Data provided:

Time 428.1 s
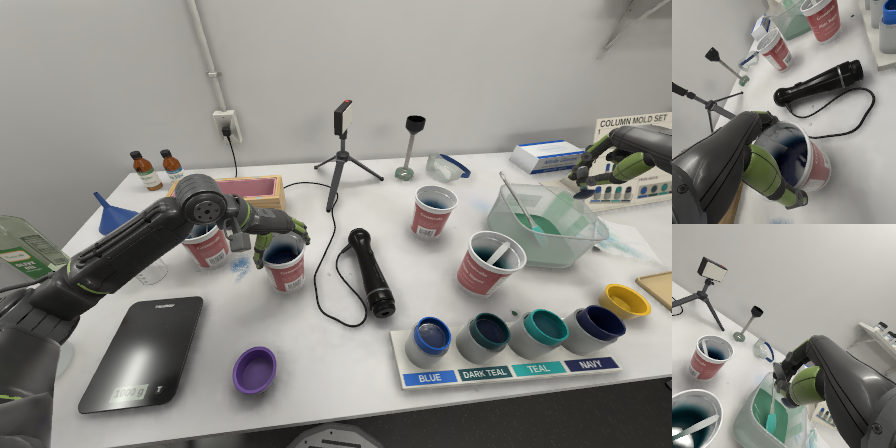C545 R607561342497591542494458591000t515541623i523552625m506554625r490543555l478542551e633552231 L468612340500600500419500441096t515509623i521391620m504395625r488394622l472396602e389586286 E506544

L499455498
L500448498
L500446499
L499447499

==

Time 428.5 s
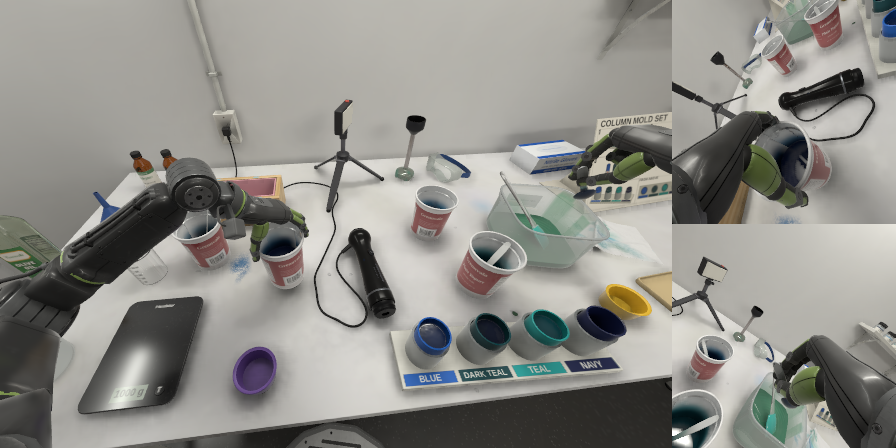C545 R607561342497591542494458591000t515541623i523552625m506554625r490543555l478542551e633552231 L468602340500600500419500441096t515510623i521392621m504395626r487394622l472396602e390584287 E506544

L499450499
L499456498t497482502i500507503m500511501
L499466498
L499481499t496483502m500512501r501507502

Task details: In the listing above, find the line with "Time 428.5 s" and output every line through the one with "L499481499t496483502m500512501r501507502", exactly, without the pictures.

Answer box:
Time 428.5 s
C545 R607561342497591542494458591000t515541623i523552625m506554625r490543555l478542551e633552231 L468602340500600500419500441096t515510623i521392621m504395626r487394622l472396602e390584287 E506544

L499450499
L499456498t497482502i500507503m500511501
L499466498
L499481499t496483502m500512501r501507502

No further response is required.